Makes sense, doesn’t it? And no surprise that when the GFC struck and shares and house prices went south, we felt something like a reverse wealth effect. Spending dried up, households reduced their debt levels and everyone felt that little bit poorer.

From everything we see and hear in the non-mining economy, it would appear that the “reverse wealth effect” is still with us. Savings levels have increased, households have been steadily paying down debt (and still feel worried about meeting bills and mortgage payments) and retail sales have flat-lined.

But new data from investment bank Credit Suisse suggests we’ve got no reason to feel this way at all.

The bank’s second annual wealth report shows Australia has the second-highest average wealth level in the world at $US396,745 per person, just behind Switzerland which leads with $US540,010.

Even more impressively, Australia’s middle class is world beating. According to the Credit Suisse data, the mid-point of its sample suggests a median level of wealth of $221,704 – the highest in the world.

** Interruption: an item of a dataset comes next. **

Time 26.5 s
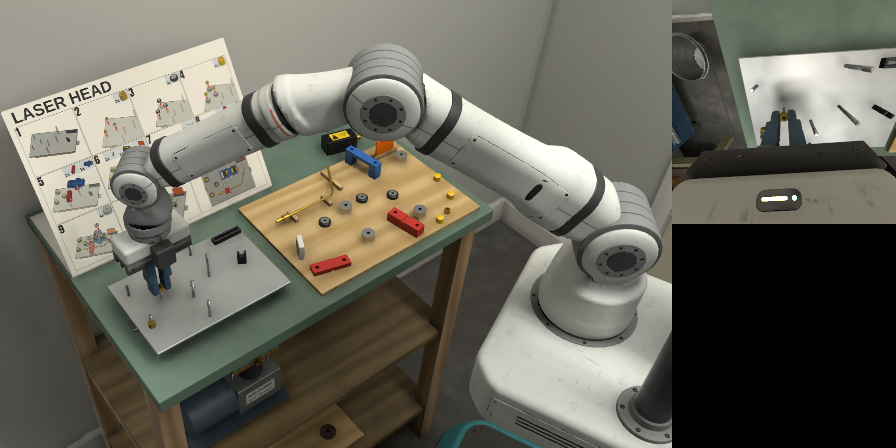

Now, there are a few wrinkles with this data. Unlike many other surveys of wealth, Credit Suisse does include the family home in its figures. Given that many believe that house prices are set to fall, this may be seen to inflate the total wealth figures. The counter to this is that Credit Suisse have adjusted to household debt, theoretically any housing-related bias should be somewhat reduced.

In my opinion, the figures reinforce what a strong position the Australian economy – and Australian households – are in.

But the fact that we are not seeing even small signs of any wealth effect does suggest that the average Australian household remains extremely anxious about what’s coming around the corner. Households are taking what they see as the prudent option, keeping spending to a minimum and reducing debt where possible.

Sensibly, but as Alan Kohler pointed out yesterday, it’s a touch worrying if everyone around the world stops spending and starts saving at the same time. That would depress global demand and lead inevitably to a spike in unemployment which could eventually make its way down to Australia. This is why we need the situation in Europe sorted quickly, before economies around the world start to seize-up even further.

Interestingly, the Credit Suisse report doesn’t predict this and is extremely positive about the future, predicting wealth will jump by 50% in the next five years to $345 trillion.

While that is led largely by growth in emerging markets in Asia and Latin America, it does suggest a global recovery and perhaps even a re-emergence of the wealth effect.